In 1987 the American Enterprise Institute (AEI) published The New Consensus on Family and Welfare. The institute gathered the nation’s leading experts in welfare, both liberal and conservative, and asked them to come up with a consensus about what people needed to do to escape poverty. The group’s findings were simple: finish high school, get a job---any job—get married and stay married, and you will slowly rise.

Nearly 30 years later, AEI is at it again. Once again, they have gathered the nation’s leading experts in assessing poverty and welfare and asked them to come up with a consensus. The panelists include Russell Sage Foundation president Sheldon Danziger, New York University psychologist Jonathan Haidt, and Jane Waldvogel, who is a “professor of children and youth problems” at Columbia. (The only person to serve on both panels is New York University political scientist Lawrence Mead.)

The new report—Opportunity, Responsibility, and Security—is far more problematic than the earlier volume. If the 1987 report reflected the optimistic age of Reagan, the new volume is written in the sour era of Obama and Trump. In addition, the new volume is a joint venture between AEi and the Brookings Institution. I know the work of two of the three Brookings scholars on the panel—Ron Haskins and Stuart Butler[1]—and these are indeed well qualified experts. (I’m not familiar with the work of the third Brookings fellow on the panel, Richard Reeves.)

Two of AEI’s leading experts on poverty—Charles Murray and Nicholas Eberstadt—are, for some reason, not part of the panel. Their absence ensures that Opportunity, Responsibility, and Security is a center-left document that reads as if the liberals on the panel agreed to support the importance of two-parent families in return for the conservatives agreeing to support an ever-expanding welfare state. This ensured that the left won the argument.

For a report that stresses the importance of work, it is curious that we do not know who actually wrote the report. Nor are any editors or research assistants credited. Don’t AEI and Brookings believe the efforts of their support staff should be recognized?

There are also phrases that are troubling. At one point we are told that some members of the panel “identify as conservatives.” An editor should have taken out his or her blue pencil at that phrase. People are conservatives or liberals; they don’t “identify ”as conservatives

Those of us mossbacks who grumbled when “virtues” was replaced with “values” learn from this report that we can’t refer to people’s “values” anymore. The phrase used in this report is “cultural norms.”

Perhaps the best chapter concerns the evidence about changes in poverty over the past decades. The unambiguous evidence is that the marriage rate is steadily falling and that workers with less than a college education have seen their wages stagnate or fall, especially when compared with workers with advanced degrees.
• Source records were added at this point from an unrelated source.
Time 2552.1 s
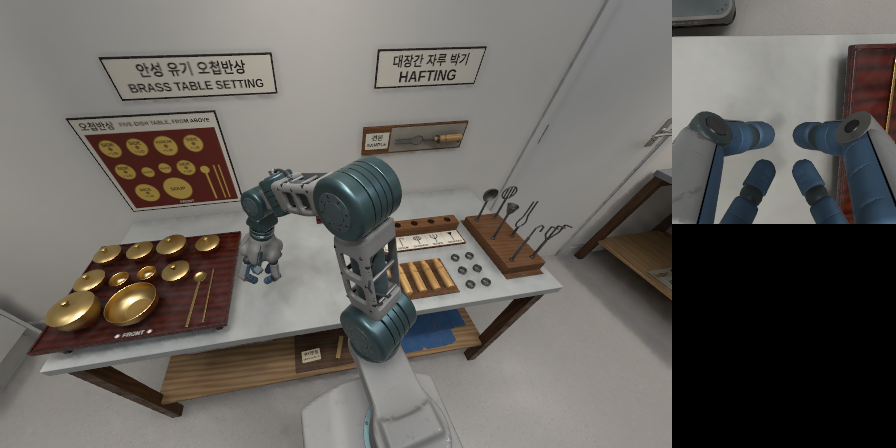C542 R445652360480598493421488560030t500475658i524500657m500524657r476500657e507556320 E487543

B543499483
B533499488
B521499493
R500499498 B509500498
The evidence of how many people in the U.S. live in poverty is more ambiguous.

The official rate has flatlined, stating that somewhere between 14 and 15 percent of Americans are poor since the 1960s. But an index created by Bruce Meyer of the University of Chicago and James Sullivan of Notre Dame, which looks at how much people consume, says that by their measure, the percentage of poor Americans has fallen from 16 percent in 1972 to 4.5 percent today. According to Meyer and Sullivan, the Earned Income Tax Credit has played a key role in steadily falling poverty rates.

As for the panel’s recommendations, they tend towards moderate statism. For example, the chapter on the importance of family repeatedly says, correctly, that the government shouldn’t be a parent, but then advocates that government should be a “guide,” as in this phrase:

“The government isn’t an effective parent, and shouldn’t dictate to parents how to raise a child. But government can paly a role, almost always through a third party receiving government funding, on the practices and skills that fit best with the high aspirations that parents hold for their children.”

So government can’t be a parent, but it can fund nonprofits that can act like parents.

In the area of work, the panelists realize that existing job training programs do little good but think that better ones can be devised. But the panelists—six of whom hold endowed chairs at universities and two that hold endowed chairs at think tanks—largely ignore the transition of the labor market into the “gig economy,” and have nothing to say about how to encourage entrepreneurship and job creation. It may be, as Financial Times columnist Tim Harford argues, that independent contractors need some, but not all, of the protections provided full-time workers. But to ignore the devolution of the full time labor force is a mistake.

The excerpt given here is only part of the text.